SMU at the Southern Historical Association Meeting

The last panel I attended for the day featured the topic “The Culture of Capitalism and Slavery.” All the papers added significantly to the discussion of that contentious field. Ian Beamish showed that, in fact, planters kept terrible accounting records, meaning they likely did not contribute specifically to modern corporate accounting as the historiography previously hypothesized. Justene Hill presented her research that suggests that ideas of efficiency and paternalism combined in the discourse of the slave economy which fed into the proslavery arguments of the mutual dependence of slaves and slaveowners and slavery as a positive good. John Lindbeck, in the last paper of the panel, connected evangelicalism to the ideas of slavery and capitalism. He argued that planters ran efficient evangelical finance networks to create “God’s proslavery kingdom.” The kinship and finance networks planters built in the church tied faith and family to the business of slavery. Afterward, the discussion revealed the divide among historians about the validity of the study of capitalism and slavery. While the panelists fielded questions about the definitions of capitalism and paternalism, the debate spilled out into the crowd as individuals provided their own commentary to the questions asked. The fireworks that concluded the panel provided insights into how historians work out contentiousness in their field.

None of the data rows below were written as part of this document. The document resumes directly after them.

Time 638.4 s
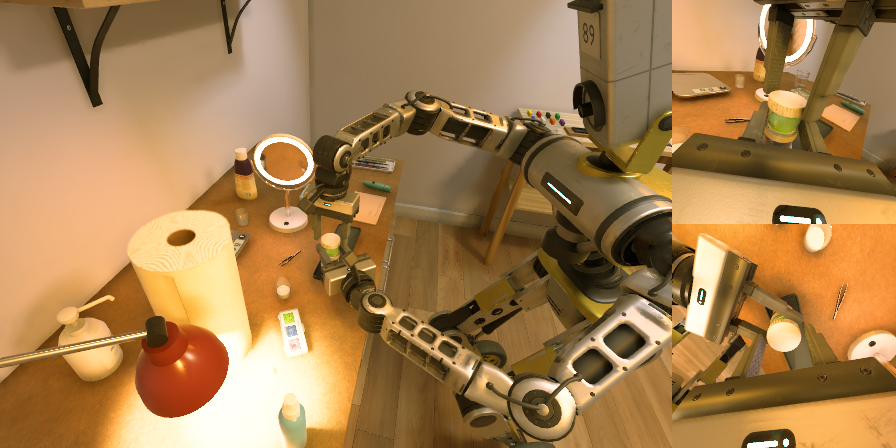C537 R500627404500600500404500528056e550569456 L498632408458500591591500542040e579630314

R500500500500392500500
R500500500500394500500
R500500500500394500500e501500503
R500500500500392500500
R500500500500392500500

I really enjoyed my day at the Southern. I made good connections with other scholars and learned a lot about individual topics as well as how the profession works. The grad lunch provided the most rewarding personal experience since the setting broke down many of the social barriers to initiate conversation, but the roundtable and panel demonstrated the quality of historical work being done and how conference presentations help make an individual’s scholarship better and more polished. I look forward to presenting my own work at the Southern in the future.